Happy Thursday! The Food and Drug Administration has reportedly received 231 complaints in recent weeks from consumers dealing with nausea, vomiting, or diarrhea after eating General Mills’ Lucky Charms cereal. 

We thought that was just part of the Lucky Charms Experience™.

Quick Hits: Today’s Top Stories

  • The Centers for Disease Control formally asked the Justice Department on Wednesday to appeal the recent ruling striking down the Biden administration’s federal public transportation mask mandate. In addition to the CDC’s claim the mandate remains “necessary for the public health,” White House Press Secretary Jen Psaki argued the appeal will “ensure the CDC’s authority and ability to put in mandates in the future remains intact.” The U.S. Court of Appeals for the 11th Circuit will hear the case, and masks will remain optional for passengers while it is litigated.

  • Soaring prices combined with rising mortgage rates have begun to cool housing demand, the National Association of Realtors (NAR) said Wednesday. Existing-home sales fell 2.7 percent from February to March—the second straight month of decline—while the median sales price rose 15 percent year-over-year to $375,000, the highest level since 1999. Mortgage rates continue to climb as the Federal Reserve signals additional interest rate hikes, with the 30-year fixed rate average hitting 5.2 percent this week, the highest level in more than a decade.

  • Russia’s Defense Ministry claimed Wednesday it had successfully tested a new RS-28 Sarmat intercontinental ballistic missile (ICBM) capable of carrying a nuclear warhead, though analysts believe it is not yet ready for use. “This truly unique weapon will force all who are trying to threaten our country in the heat of frenzied, aggressive rhetoric to think twice,” Russian President Vladimir Putin said while overseeing the launch. The Pentagon said Moscow notified the United States about the launch in advance, in accordance with START Treaty requirements.

  • The Treasury Department announced Wednesday the Biden administration was leveling new sanctions against Russia’s Transkapitalbank, Russian oligarch Konstantin Malofeyev and his network, and companies in Russia’s virtual currency mining industry, including Bitriver.

  • German Foreign Minister Annalena Baerbock told reporters Wednesday Germany aims to cut oil imports from Russia in half by this summer, and stop importing Russian oil entirely by the end of 2022. “Then gas will follow, in a joint European roadmap,” she said.

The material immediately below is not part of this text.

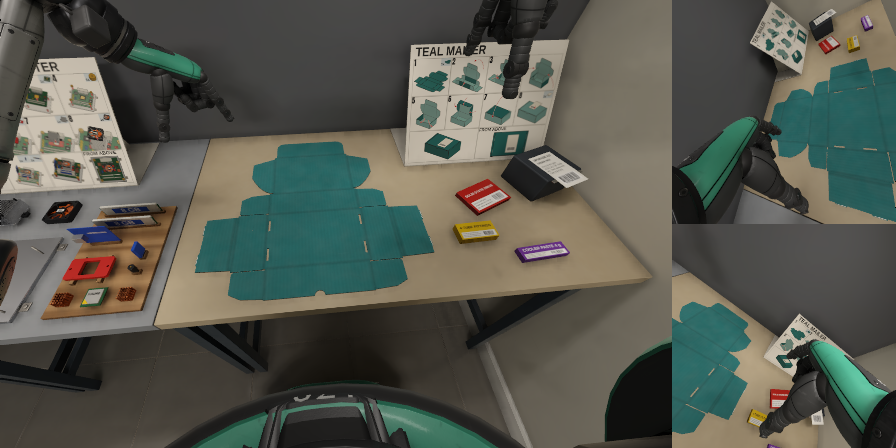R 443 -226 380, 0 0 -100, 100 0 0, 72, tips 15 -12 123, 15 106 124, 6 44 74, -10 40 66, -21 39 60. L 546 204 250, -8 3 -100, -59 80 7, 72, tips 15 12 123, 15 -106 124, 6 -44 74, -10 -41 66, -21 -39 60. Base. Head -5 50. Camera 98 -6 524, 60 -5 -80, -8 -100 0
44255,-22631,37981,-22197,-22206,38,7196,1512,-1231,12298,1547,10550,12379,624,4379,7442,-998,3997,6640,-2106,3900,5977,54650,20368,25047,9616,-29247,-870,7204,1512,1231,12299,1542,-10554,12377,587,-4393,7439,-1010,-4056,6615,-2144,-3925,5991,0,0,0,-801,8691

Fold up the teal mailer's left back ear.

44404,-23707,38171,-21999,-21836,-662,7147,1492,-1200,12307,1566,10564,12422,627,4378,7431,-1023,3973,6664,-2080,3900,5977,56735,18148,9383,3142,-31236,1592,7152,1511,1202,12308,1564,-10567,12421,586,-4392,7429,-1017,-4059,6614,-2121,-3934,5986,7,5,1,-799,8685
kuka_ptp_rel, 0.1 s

In the meantime, German Finance Minister Christian Lindner rebuffed President Vladimir Putin’s demand that purchasers of Russian oil and gas pay for it in rubles. “Contracts are based on dollars and euros,” he said. “So private-sector companies should pay in dollars or euros.”

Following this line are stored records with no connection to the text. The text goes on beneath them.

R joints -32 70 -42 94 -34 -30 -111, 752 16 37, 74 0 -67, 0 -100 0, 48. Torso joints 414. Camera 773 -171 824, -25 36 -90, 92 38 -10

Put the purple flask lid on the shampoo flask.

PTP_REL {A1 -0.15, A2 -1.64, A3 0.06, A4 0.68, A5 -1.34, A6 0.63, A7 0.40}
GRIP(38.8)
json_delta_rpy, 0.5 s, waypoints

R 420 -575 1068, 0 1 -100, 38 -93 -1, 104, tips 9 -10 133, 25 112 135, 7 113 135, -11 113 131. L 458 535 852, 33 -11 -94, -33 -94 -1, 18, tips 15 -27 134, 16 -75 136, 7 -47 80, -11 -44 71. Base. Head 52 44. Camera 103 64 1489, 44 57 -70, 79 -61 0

  • In a shift from its stance earlier in the war, Israel will send Ukraine helmets and bulletproof vests for medical teams and first responders, Defense Minister Benny Gantz announced Wednesday. Germany, meanwhile, is reportedly planning to provide Ukrainian forces ammunition for and training on the PzH 2000 rapid-fire artillery system the Netherlands is sending to Ukraine.

  • The All England Club announced Wednesday it will prohibit Russian and Belarusian tennis players from participating in Wimbledon this summer given the “importance of not allowing sport to be used to promote the Russian regime.” Four Russian men are currently ranked in the ATP’s top 30, while five Russian and Belarusian women are ranked in the WTA’s top 30.

Conflict Flares in Jerusalem

Israeli policemen and Muslim worshipers stand in front of the Dome of the Rock mosque in Jerusalem. (Photo by Menahem Kahana / AFP via Getty Images)

When Israel and Hamas agreed to a ceasefire last May after an 11-day war that left hundreds dead, neither side seemed all that confident it would last. Agreeing to the truce, a spokesman for Hamas—the Islamist militant group that controls Gaza—claimed “the Palestinian resistance will abide by this agreement as long as the occupation abides by it.” Then-Israeli Prime Minister Benjamin Netanyahu was even more non-committal: “It is the reality on the ground that will determine the future of the operation.” 

It shouldn’t be all that surprising, then, that the two factions find themselves on the verge of a similar conflict less than one year later. Tensions began rising in earnest in the days leading up to the start of Ramadan, which this year—unlike in 2021—overlapped with both Passover and Easter. 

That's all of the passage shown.